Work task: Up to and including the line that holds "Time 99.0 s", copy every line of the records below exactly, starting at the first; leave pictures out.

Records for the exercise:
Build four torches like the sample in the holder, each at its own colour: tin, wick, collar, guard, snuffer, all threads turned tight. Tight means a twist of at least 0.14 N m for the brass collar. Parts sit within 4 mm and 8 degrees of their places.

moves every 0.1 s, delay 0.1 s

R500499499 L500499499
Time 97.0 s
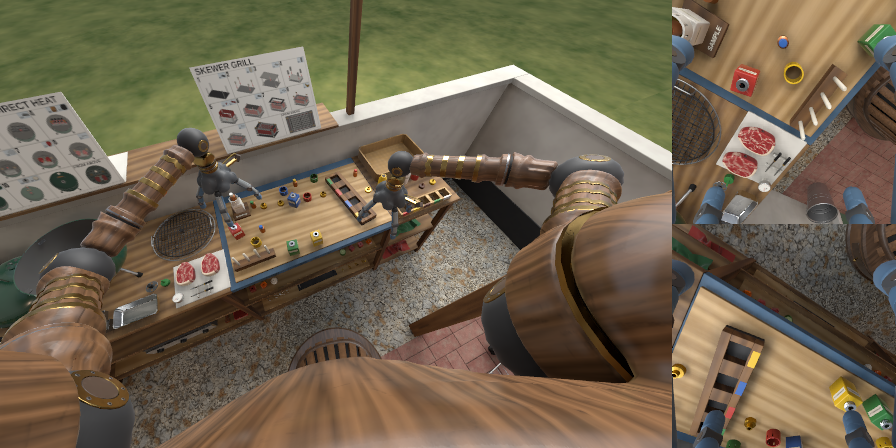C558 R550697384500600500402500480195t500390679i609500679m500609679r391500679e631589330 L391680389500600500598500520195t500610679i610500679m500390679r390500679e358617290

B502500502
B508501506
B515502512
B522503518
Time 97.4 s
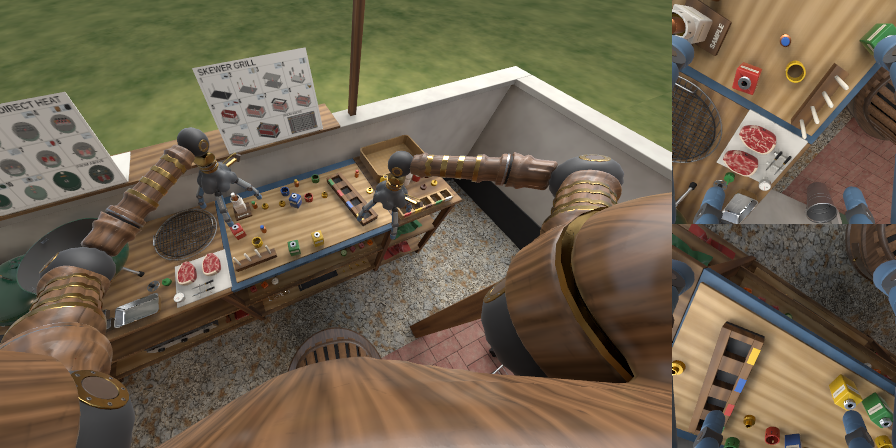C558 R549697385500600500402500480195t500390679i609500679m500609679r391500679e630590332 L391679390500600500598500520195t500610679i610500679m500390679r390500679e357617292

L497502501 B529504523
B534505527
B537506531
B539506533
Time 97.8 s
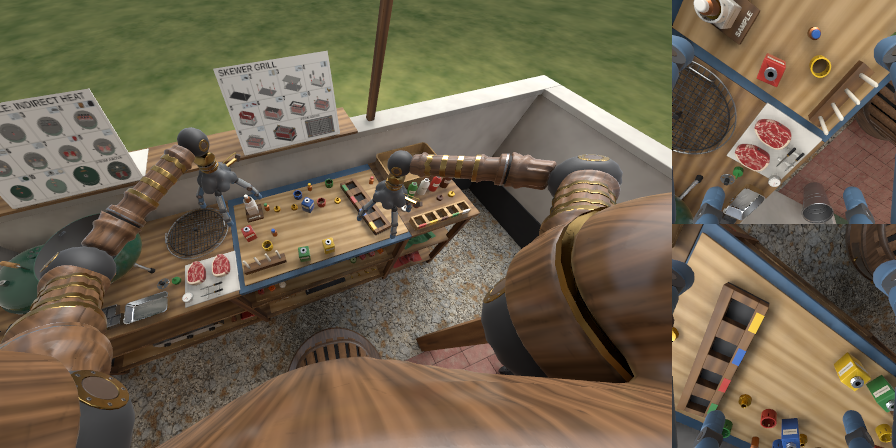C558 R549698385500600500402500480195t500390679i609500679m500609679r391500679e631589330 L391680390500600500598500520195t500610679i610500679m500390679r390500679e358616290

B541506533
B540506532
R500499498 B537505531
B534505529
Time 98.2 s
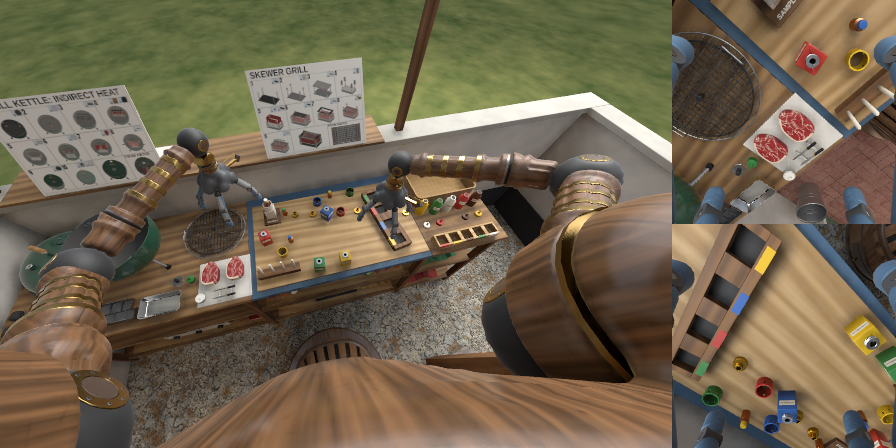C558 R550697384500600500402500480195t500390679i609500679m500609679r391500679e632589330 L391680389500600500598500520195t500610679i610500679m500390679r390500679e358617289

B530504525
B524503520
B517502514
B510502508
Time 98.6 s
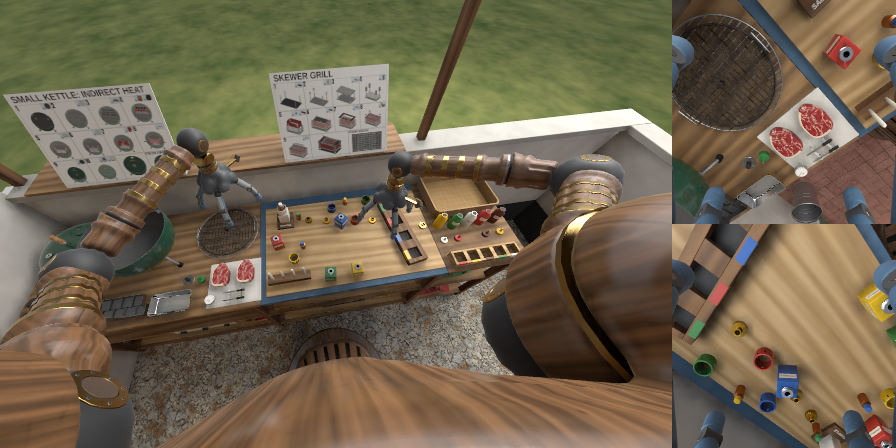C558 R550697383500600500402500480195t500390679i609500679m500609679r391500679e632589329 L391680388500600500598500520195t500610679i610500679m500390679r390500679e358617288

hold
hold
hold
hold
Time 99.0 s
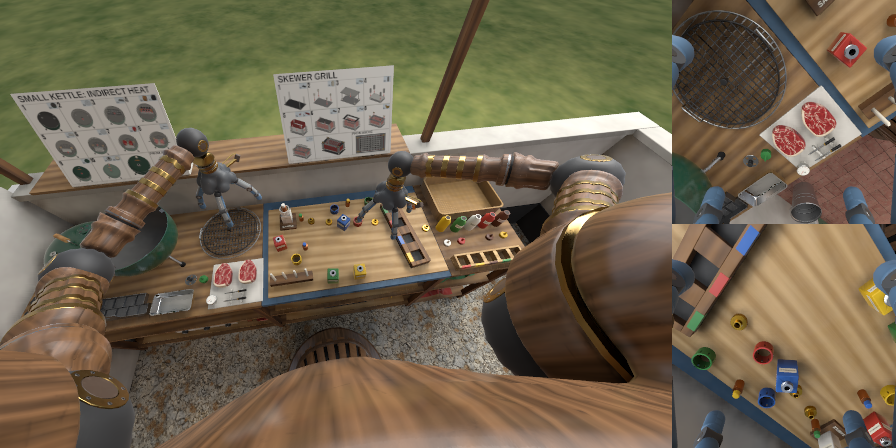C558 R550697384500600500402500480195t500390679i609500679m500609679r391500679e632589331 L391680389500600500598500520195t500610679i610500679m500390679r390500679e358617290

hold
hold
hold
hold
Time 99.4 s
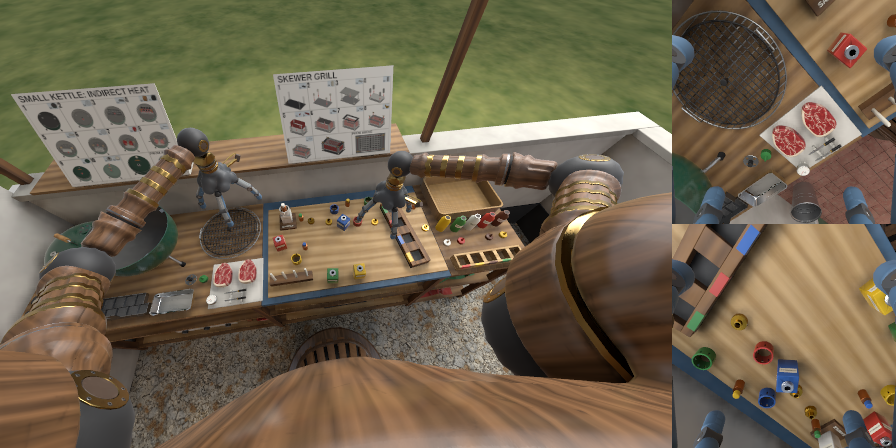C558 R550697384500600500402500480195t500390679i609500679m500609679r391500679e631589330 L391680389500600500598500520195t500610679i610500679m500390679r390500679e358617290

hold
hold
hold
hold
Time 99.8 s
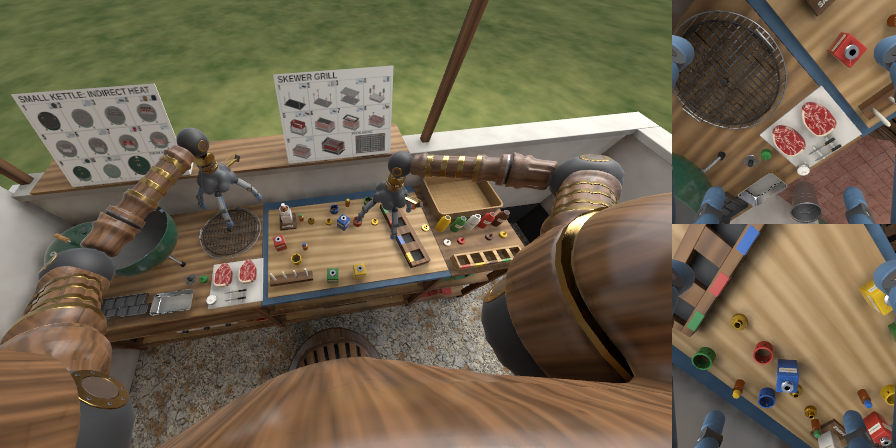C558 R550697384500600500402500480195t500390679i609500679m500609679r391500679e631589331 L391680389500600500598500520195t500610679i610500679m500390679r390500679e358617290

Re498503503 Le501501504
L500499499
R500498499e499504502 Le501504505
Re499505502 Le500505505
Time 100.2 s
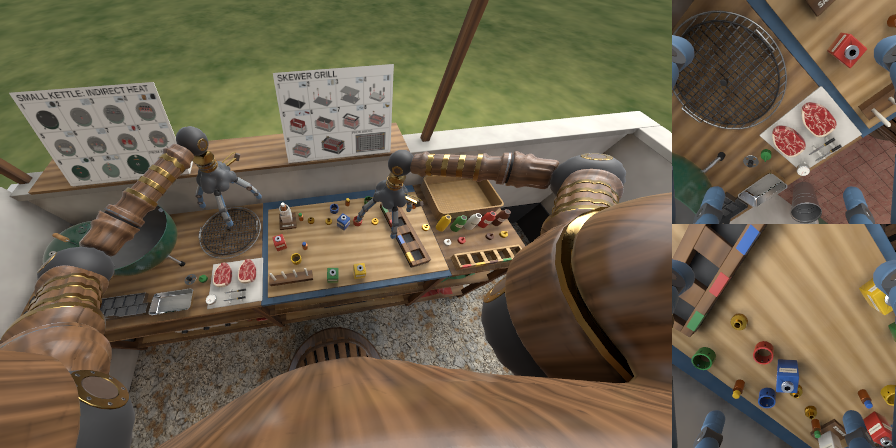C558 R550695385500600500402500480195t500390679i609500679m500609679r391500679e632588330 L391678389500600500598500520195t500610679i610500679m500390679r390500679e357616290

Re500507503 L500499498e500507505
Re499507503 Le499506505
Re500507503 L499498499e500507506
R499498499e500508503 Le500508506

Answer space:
Build four torches like the sample in the holder, each at its own colour: tin, wick, collar, guard, snuffer, all threads turned tight. Tight means a twist of at least 0.14 N m for the brass collar. Parts sit within 4 mm and 8 degrees of their places.

moves every 0.1 s, delay 0.1 s

R500499499 L500499499
Time 97.0 s
C558 R550697384500600500402500480195t500390679i609500679m500609679r391500679e631589330 L391680389500600500598500520195t500610679i610500679m500390679r390500679e358617290

B502500502
B508501506
B515502512
B522503518
Time 97.4 s
C558 R549697385500600500402500480195t500390679i609500679m500609679r391500679e630590332 L391679390500600500598500520195t500610679i610500679m500390679r390500679e357617292

L497502501 B529504523
B534505527
B537506531
B539506533
Time 97.8 s
C558 R549698385500600500402500480195t500390679i609500679m500609679r391500679e631589330 L391680390500600500598500520195t500610679i610500679m500390679r390500679e358616290

B541506533
B540506532
R500499498 B537505531
B534505529
Time 98.2 s
C558 R550697384500600500402500480195t500390679i609500679m500609679r391500679e632589330 L391680389500600500598500520195t500610679i610500679m500390679r390500679e358617289

B530504525
B524503520
B517502514
B510502508
Time 98.6 s
C558 R550697383500600500402500480195t500390679i609500679m500609679r391500679e632589329 L391680388500600500598500520195t500610679i610500679m500390679r390500679e358617288

hold
hold
hold
hold
Time 99.0 s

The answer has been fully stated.